Note that in this parable Jesus clearly says, “I am the Good Shepherd.” This is not something we wonder about. It is something we proclaim because He did. If we ask, after reading the Scripture, who the Good Shepherd is, and the child does not answer, we can (and should!) provide this answer - Jesus - because this is a truth of the Scripture revealed explicitly by Jesus Himself. We can read directly from God's Word to the child to answer this question. Similarly, if we ask the child what makes the Good Shepherd so good and he says that the Shepherd is actually bad, we again return to the Scripture passage which clearly lists "good" as an attribute of this Shepherd. Once more, the Scripture passage itself gives us the boundaries for our pondering. On the other hand, if we ask the children who the sheep might be, we do not give an answer even if they have no response. The answer to this question is not clearly defined in the text of this parable and to give this information would be to speed that child, before he is ready, to the end of the path, a journey which is for God and the child alone.
Here are a few of the sources which give us the foundation for proclaiming this truth to the children:
- Scripture. "Whoever eats my flesh and drinks my blood has eternal life, and I will raise him on the last day. For my flesh is true food, and my blood is true drink" (John 6:54).
- The Liturgy: Through gesture we see this truth proclaimed each time the priest, after the words of consecration, "genuflects in adoration," as prescribed in the Roman Missal. While the Eucharist may still look like bread and wine, the priest would only genuflect before God Himself. In one example of a verbal prayer which proclaims this same truth we hear, in the Prayer after Communion on the Solemnity of the Most Holy Body and Blood of Christ or Corpus Christi: "Grant, O Lord, we pray that we may delight for all eternity in that share in your divine life, which is foreshadowed in the present age by our reception of your precious Body and Blood."
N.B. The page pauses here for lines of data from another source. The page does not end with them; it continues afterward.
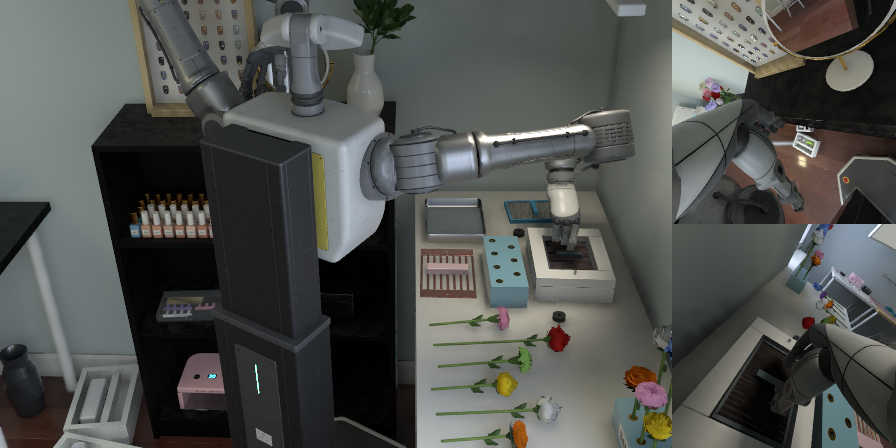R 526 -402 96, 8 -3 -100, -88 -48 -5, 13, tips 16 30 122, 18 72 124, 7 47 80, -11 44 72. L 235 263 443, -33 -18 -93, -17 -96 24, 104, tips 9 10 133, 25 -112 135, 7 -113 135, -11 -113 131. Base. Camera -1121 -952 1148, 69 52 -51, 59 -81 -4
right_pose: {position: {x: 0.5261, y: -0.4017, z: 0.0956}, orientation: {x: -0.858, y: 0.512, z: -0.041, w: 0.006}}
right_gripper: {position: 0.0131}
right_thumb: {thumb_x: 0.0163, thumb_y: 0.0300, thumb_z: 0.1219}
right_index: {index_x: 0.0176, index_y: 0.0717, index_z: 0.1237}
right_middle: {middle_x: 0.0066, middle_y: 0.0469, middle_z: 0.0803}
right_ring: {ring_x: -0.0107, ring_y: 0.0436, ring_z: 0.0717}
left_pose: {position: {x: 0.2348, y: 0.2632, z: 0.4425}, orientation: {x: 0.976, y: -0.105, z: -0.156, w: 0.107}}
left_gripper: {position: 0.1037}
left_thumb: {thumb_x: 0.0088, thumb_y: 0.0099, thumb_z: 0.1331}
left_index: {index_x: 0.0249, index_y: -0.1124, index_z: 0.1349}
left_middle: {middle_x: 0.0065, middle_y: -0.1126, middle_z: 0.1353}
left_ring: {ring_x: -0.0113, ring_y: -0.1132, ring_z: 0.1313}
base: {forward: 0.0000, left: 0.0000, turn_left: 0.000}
- The Magisterium. CCC #1413 states, "Under the consecrated species of bread and wine Christ himself, living and glorious, is present in a true, real, and substantial manner; his Body and his Blood, with his soul and his divinity.".
Guided by Scripture, the Liturgy, and the Magisterium we can have confidence in guiding the children and helping to keep them on the path of truth. We have so many beautiful resources at our disposal that help us to provide a space in which the children may freely ponder and wonder, safe on the path, trusting us to remind them of the guide-rails and even, when needed, allowing us to pull them back up out of the ditch onto the pathway of truth!